As many modern women might agree, the concept of submitting to a husband brings up the ugly connotations of submission I mentioned at the start of this post. But not so fast ...

If I look at Christ's role in the Trinity and life of submitting to the Father's will, those negative views of submission completely disappear.

The thought hit me--absolutely nothing about Jesus was weak. If I am to follow His example, I actually need strength to submit.

Relationships work best when everyone operates from a position of strength.

It's actually pretty easy for me to honor my parents, church leaders and boss because I know they're good leaders who are looking out for my best interests or the best interests of others we all care about. And I'm at my strongest when they can trust I'm doing my best to honor them and those we serve together.

Tuesday, April 1, 2008

Isn't love generosity?


Yesterday I was listening to a new CD called "You, Me and the World" by one of my all-time favorite musicians, Dave Barnes.

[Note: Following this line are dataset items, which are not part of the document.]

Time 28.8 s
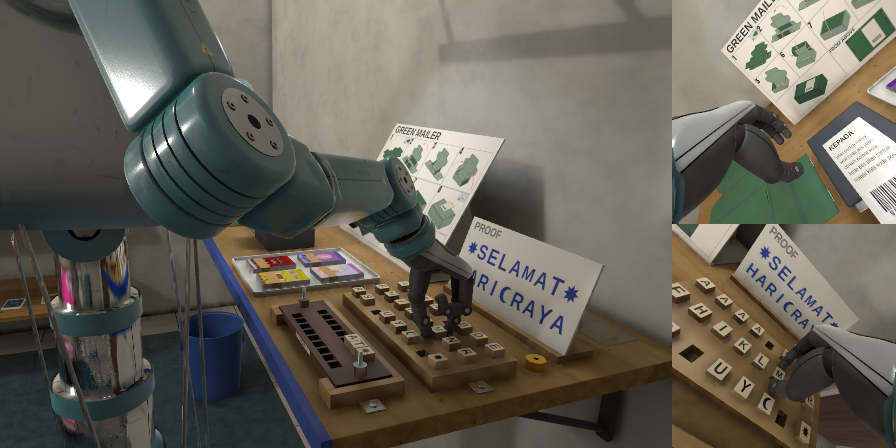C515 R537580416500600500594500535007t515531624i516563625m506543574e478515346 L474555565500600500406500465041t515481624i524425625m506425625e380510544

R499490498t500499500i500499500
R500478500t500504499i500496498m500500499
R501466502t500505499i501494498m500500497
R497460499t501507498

Besides amazing vocals and guitar, one of the things I love about his music is the lyrics--embedded with messages about love, justice and faith.

The first song on the CD is titled "Brothers and Sisters" and has this line I love--"Isn't love generosity?"
The whole song is about justice in action--a topic on my heart and one I've seen in the hearts of my church and Christian friends around the world.
And as if the song wasn't reminder enough [this is how God speaks to me sometimes...repeatedly to make sure I get the message :) ], I was doing my regular reading and saw these verses:

The way we know we've been transferred from death to life
is that we love our brothers and sisters.
Anyone who doesn't love is as good as dead.
...Let's not just talk about love;
let's practice real love.
This is the only way we'll know we're living truly,
living in God's reality.
It's also the way to shut down debilitating self-criticism,
even when there is something to it.
For God is greater than our worried hearts
and knows more about us than we do ourselves.
(I John 3:14-15, 18-20 - The Message)
I love this passage...but noticed that the last few lines seem a bid odd at first glance.
What does shutting down self-criticism and overcoming worry have to do with love?
Maybe the passage is saying that to really love others God's way, we have to "get over" ourselves. Love requires faith. We have to trust that God can make a difference through us--even though we're imperfect. We have to believe He's with us and will help us overcome the barriers to practical love--like fear, lack of financial resources or even prejudicial stereotypes.
When we do that, in the catchy rhythm of Dave Barnes' new song, "I believe that we can change the world."